We live in an application-driven world. Applications power businesses, provide connectivity, and help fulfill goals and customer needs. In a competitive world, needs evolve quickly as our users demand more features — all the while expecting around-the-clock availability and reliability, whether they use smartphones, tablets, or computers.
Keeping Up With User Demands
As IT folk — irrespective of whether we are in development or operations — we need to deliver new apps and features frequently to satisfy our users’ needs or else we risk losing them to competitors or alternatives. What do we do to stay ahead? We release updates faster by:
- Organizing around small teams and delivering more agile releases
- Automating where possible (test and release processes)
- Deploying updates into production when available
However, the unfortunate truth is that frequent changes often cause errors and instability in production. We need to mitigate risk by taking a close look at our processes and practices before we hit the gas.
Preparing for fast and frequent application releases
Here are two issues (amongst many others!) that hold us back from delivering frequent updates, while ensuring reliability:
- Tedious release processes: Developers have a multitude of collaboration tools, Kanban boards, build tools, and agile practices, and can build features quickly. But once it comes to releasing these changes through QA, staging, and production, the process is more manual, ad hoc, and slow.
- Unreliability in production: Code that runs as expected in development sometimes falls short in production. Production environments are subject to limitations imposed by third-party services, regional ISPs, firewalls, and so on. They are often quite different from development and QA environments.
Collaborate on a singular goal
Development and operations teams come from different schools of thought. Devs push for change and ops drive for stability. While they both aspire to offer superior software that adds value to users, their goals are diametrically opposed! What we need is a culture where development and operations teams draw from each other’s experiences, perspectives, concerns, and continuously improve processes to build and deliver resilient applications rapidly, into the hands of their customers. This requires discipline, a sense of mutual respect, focus on the big picture, and a strong commitment toward delivering on business goals.
Streamline and automate releases
Developers enjoy streamlined processes with their collaboration and build tools to produce releases effectively. However, the operations folk do not share the same good fortune. Quite often, they get artifacts, scripts, and resources from different members of the team, and run them in sequence in order to deploy and test the application. This lack of coordination and automation greatly slows down the release process. Here’s how you can begin to address this issue:
- Critique your processes: Where do the dependencies lie? Are there any redundancies that can be consolidated? Where are the bottlenecks, what’s causing them, and how expensive are they? Start with small opportunities that can bring big improvements.
- Automate: Once you have optimized release processes, look to automating them. Time and effort saved from repetitive tasks can be put toward innovating and adding value.
Once released, monitor for quality
By automating steps within the release pipeline, you set yourself up for increasing release velocity while ensuring optimal quality. However, no amount of preparation can guarantee expected results in production.

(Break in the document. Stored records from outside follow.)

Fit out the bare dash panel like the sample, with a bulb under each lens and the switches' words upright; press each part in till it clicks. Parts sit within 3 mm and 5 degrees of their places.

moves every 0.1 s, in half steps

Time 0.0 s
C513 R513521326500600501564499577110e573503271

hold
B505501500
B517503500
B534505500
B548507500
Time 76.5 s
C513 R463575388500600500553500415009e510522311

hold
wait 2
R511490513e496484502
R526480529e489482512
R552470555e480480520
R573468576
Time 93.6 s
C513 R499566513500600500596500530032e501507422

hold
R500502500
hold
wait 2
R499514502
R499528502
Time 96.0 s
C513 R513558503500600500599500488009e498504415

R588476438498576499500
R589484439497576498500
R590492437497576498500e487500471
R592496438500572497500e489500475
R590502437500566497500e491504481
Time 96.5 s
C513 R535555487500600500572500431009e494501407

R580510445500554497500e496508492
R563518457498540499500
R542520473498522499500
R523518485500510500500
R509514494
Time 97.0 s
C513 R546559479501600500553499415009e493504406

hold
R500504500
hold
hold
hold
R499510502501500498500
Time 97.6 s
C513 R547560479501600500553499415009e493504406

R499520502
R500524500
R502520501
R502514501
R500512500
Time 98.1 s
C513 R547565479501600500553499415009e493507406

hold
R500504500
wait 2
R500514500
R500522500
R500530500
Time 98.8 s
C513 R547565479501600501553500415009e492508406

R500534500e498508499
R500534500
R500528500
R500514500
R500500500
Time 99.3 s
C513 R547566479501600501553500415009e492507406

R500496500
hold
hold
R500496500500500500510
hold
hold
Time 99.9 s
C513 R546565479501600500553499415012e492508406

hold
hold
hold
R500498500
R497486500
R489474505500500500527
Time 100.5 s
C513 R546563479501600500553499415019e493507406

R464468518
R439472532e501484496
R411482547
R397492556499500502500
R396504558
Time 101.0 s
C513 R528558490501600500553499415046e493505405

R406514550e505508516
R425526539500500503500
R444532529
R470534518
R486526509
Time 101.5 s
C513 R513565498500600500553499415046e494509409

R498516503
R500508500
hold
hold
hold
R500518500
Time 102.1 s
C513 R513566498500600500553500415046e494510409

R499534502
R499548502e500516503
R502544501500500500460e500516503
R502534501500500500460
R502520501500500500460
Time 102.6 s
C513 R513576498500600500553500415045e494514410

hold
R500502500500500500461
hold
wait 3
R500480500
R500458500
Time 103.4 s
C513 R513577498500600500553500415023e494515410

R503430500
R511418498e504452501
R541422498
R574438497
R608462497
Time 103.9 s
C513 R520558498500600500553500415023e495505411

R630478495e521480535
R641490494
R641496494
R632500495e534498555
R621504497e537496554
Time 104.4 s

Elements out of your control — like network traffic, third-party services, local ISPs, or browsers — can potentially impact user experience or disrupt service. Many of these outages have been very public. What we need is a strong feedback loop with every release that measures metrics around performance, exceptions, and, most importantly, end-user experience. Watch out for subtle changes in performance Subtle changes can alter your application’s end-user experience, costing you customer acquisition and brand loyalty. It is death by a million pinpricks. Slow applications, JavaScript errors, and 404s are very effective in turning users away. Here is where application performance monitoring tools — like Riverbed SteelCentral™ AppInternals — help diagnose problems that degrade application performance and behavior. They monitor end-user experience from your users’ devices, trace transactions through the application tiers and infrastructure, and diagnose performance problems down to application code. These insights gives developers the visibility they need to quickly fix problems that occur in production without going through the painful process of recreating and analyzing them.
Monitor end-to-end application performance continuously
Monitor your application for performance and behavior in production. Make this an ongoing activity during peak and off-peak hours alike. A keen insight into your application and infrastructure health can reveal snags that would otherwise go unnoticed. You really want to look for symptoms that compromise end-user experience, such as:
- How are my servers and infrastructure performing at current capacity?
- How are users in one location faring compared to others?
- What parts of my application — internal or third party — impact performance?
Diagnose problems with performance monitoring tools
Diagnose where and why these symptoms occur. Are they because of poor code, network conditions, server capacity, or third-party services? What is the context in which these issues occur? Which code segment, SQL query, or app component is at fault? You will be able to package up everything the development team needs to fix the problem and prevent it from recurring. Many of these tools, like AppInternals, allow developers can view this information from within IDEs like Eclipse and Visual Studio.
In conclusion, aim for continuous improvement
Particularly in the case of rapid release cycles, constant monitoring is a necessity. Identify symptoms in runtime — in QA and production — and quickly fix them using diagnostic data captured by your tools. This will keep the backlog low, your IT team productive and focused delivering new features, and your customers happy.